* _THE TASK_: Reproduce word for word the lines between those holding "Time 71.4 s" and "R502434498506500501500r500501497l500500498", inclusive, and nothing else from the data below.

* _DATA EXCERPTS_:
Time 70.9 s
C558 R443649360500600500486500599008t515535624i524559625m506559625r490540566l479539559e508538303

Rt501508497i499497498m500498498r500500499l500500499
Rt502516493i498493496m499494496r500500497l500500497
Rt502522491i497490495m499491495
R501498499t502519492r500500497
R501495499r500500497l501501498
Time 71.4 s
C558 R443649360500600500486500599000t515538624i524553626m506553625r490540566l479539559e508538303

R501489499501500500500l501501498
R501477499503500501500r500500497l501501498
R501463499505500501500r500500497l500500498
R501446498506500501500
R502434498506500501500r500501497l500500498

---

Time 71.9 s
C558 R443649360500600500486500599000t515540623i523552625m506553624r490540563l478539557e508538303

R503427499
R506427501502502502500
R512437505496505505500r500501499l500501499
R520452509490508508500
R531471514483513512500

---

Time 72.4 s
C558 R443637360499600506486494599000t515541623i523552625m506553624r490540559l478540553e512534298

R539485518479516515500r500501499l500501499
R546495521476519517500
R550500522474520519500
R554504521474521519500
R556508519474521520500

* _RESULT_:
Time 71.4 s
C558 R443649360500600500486500599000t515538624i524553626m506553625r490540566l479539559e508538303

R501489499501500500500l501501498
R501477499503500501500r500500497l501501498
R501463499505500501500r500500497l500500498
R501446498506500501500
R502434498506500501500r500501497l500500498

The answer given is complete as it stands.